Wilson said that local stores have “donated funds, supplies, and merchandise to local shelters, the American Red Cross, Butte County Sheriff, Hope Center and local churches among others.”
On November 12, actor James Woods asked Walmart to keep the bathrooms in the store open for evacuees via Twitter. The company replied that it would provide fire victims with portable bathrooms, blankets, sleeping bags, and water.
Thanks James. We're with you. We've brought in a number of portable bathrooms and are providing supplies such as blankets, sleeping bags and water to fire victims sheltering in our parking lot.
— Walmart (@Walmart) November 13, 2018
Bay Area news station Kron 4 reported that volunteers were converging on the parking lot as well, passing out free meals, clothing, and water, and managing donations.
“All of us here are in the same situation – whether you lost a trailer or a really nice home, we’re all in the same place,” fire evacuee Laura Whitaker told The Chico Enterprise-Record.
Other evacuees in the camp told the local newspaper that Walmart had given them a $US100 gift card.
On its Facebook page, Walmart’s Chico location said that the company has created a foundation for Camp Fire victims.
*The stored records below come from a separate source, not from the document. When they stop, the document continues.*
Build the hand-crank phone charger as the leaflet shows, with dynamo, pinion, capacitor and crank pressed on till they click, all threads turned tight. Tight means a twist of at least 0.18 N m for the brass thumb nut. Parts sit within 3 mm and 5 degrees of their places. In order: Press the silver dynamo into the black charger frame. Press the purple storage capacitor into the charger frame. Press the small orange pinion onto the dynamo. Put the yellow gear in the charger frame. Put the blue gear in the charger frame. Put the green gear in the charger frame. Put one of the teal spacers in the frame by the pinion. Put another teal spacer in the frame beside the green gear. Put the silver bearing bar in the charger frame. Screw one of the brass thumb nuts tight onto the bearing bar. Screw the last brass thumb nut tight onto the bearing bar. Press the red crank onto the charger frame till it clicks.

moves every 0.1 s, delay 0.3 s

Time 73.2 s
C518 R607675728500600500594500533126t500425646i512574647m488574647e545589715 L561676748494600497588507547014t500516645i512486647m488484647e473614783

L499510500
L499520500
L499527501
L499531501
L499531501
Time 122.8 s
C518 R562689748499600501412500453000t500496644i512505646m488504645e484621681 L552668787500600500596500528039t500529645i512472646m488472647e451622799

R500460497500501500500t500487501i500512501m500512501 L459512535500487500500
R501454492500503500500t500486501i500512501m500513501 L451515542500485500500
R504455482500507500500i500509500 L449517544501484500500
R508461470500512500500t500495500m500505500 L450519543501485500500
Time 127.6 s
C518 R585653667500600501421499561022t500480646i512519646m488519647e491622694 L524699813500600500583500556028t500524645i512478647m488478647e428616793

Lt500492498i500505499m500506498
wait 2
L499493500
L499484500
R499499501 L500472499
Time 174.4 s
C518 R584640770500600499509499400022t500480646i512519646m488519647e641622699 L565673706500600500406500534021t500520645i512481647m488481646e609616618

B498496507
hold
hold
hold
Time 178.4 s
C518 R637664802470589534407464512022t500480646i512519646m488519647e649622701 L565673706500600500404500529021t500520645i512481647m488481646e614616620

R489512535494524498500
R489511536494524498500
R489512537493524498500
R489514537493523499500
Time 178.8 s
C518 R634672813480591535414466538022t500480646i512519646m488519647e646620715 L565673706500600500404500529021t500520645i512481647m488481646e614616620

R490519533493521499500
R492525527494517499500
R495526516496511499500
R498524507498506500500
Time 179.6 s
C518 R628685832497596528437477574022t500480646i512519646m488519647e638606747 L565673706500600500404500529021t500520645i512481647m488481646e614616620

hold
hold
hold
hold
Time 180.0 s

The company will reportedly donate $US500,000 to the cause.
“Walmart has been a part of the Chico community for nearly 25 years and our hearts go out to everyone affected by this natural disaster,” Wilson said in a statement to Business Insider. “We know this is a difficult time and want our customers, associates and neighbours to be safe and have the support they need.”
In response to Business Insider’s inquiry about CBS Sacramento’s report that the company asked fire victims to vacate the parking lot by 1 p.m. on Sunday, Wilson said that Walmart has not set any relocation deadlines for evacuees.
“We share the city and county’s concern for the health, safety and well-being of all the wildfire evacuees,” Wilson said. “While we are happy to have been able to provide an immediate place of escape from the wildfire, we understand that our parking lots are not a viable long-term housing solution and are working closely with the American Red Cross, the County and local organisations to best preserve the health and safety of those impacted by the Camp Fire.”